In the early 1930s, the Manila City Government assumed management of the course and the Intramuros golfing venue was expanded into a full 18-hole, 60 par course with a length of 3,896 yd. By the 1950s, a driving range already exists in the golf course and by the 1960s, the golf venue has been expanded to a 18-hole course.

The management and control of the Intramuros golf course was transferred to the Philippine Tourism Authority (now Tourism Infrastructure and Enterprise Zone Authority) in 1981 during the administration of Philippine President Ferdinand Marcos.

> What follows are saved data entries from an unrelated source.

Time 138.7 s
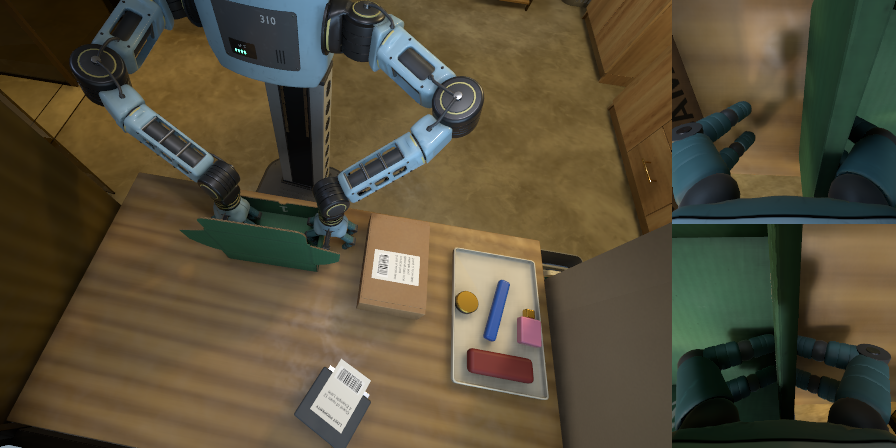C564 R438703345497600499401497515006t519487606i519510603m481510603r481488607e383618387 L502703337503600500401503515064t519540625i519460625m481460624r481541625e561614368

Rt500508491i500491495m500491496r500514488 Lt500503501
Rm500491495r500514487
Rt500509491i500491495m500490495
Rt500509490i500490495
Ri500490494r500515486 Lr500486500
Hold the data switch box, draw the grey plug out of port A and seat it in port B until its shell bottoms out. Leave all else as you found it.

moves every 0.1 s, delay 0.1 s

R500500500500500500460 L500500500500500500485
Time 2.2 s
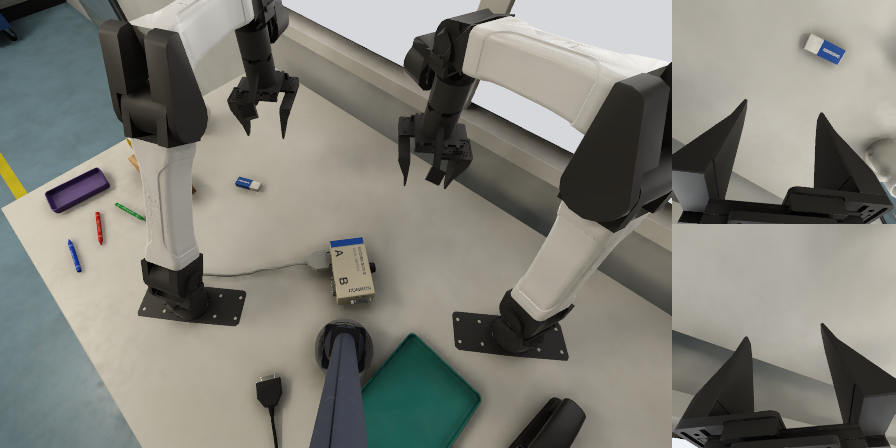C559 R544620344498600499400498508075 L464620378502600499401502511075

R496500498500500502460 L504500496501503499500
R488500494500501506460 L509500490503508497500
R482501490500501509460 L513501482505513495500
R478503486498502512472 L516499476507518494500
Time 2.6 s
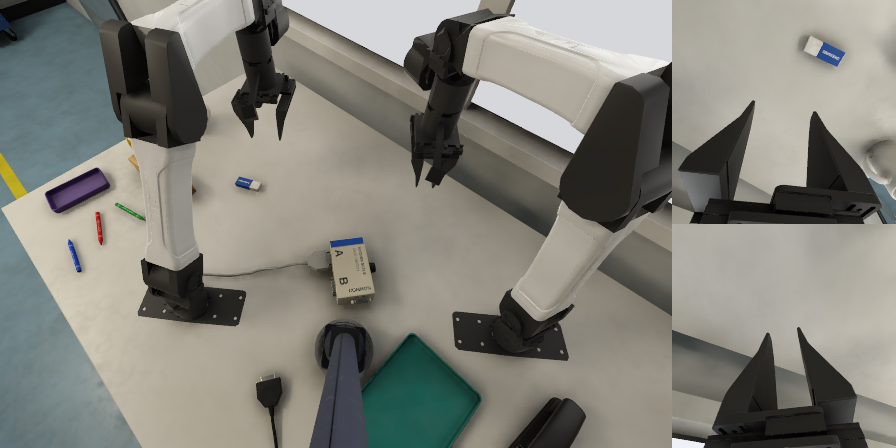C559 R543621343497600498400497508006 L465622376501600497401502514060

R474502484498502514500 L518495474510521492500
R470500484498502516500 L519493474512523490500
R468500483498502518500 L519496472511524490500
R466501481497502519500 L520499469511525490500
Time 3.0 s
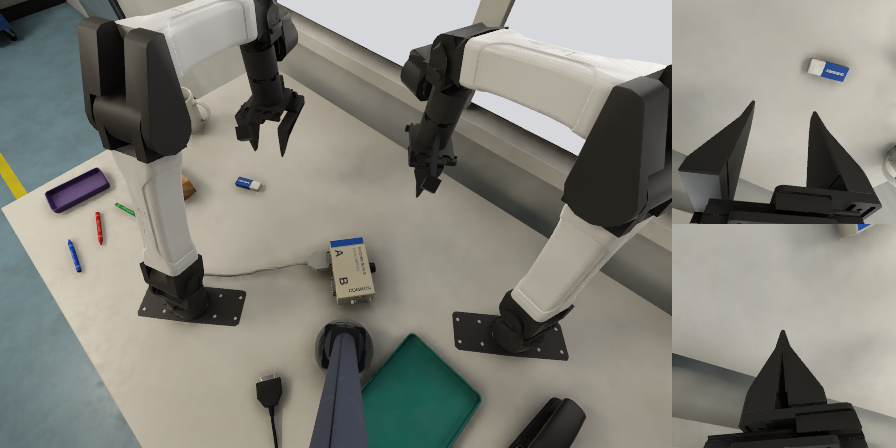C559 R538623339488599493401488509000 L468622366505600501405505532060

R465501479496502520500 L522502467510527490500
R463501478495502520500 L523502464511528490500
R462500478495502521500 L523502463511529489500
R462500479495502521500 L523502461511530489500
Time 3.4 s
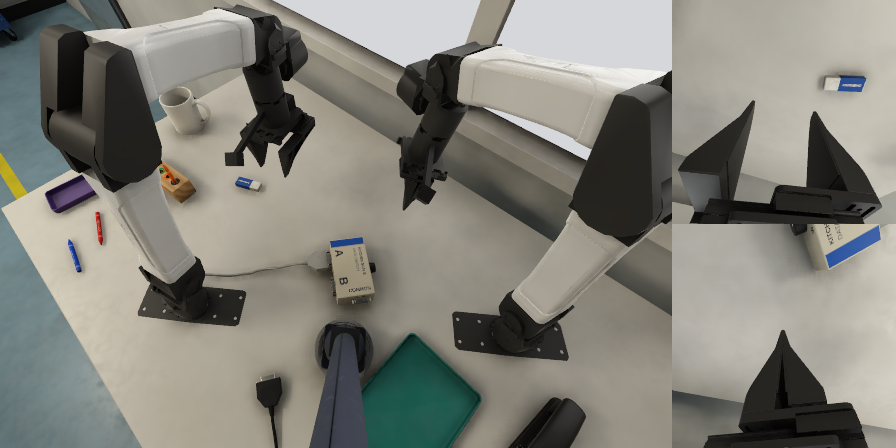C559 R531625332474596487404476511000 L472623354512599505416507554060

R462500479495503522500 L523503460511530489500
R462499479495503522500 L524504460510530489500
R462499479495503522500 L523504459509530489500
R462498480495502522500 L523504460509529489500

Golf architect Andy Dye was tasked to lead renovation works on the Intramuros golf course during the administration of Philippine President Fidel V. Ramos.

In 2018, the Tourism Infrastructure and Enterprise Zone Authority started renovation works on the golf course.

==Proposed conversion==
In 2025, the Manila City Government proposed the conversion of the golf course into a public forest park, to be known as the Intramuros Forest Park. According to Manila Mayor Isko Moreno, the conversion's purpose is to provide an additional green space in the city for public benefit, citing the golf course's underutilization.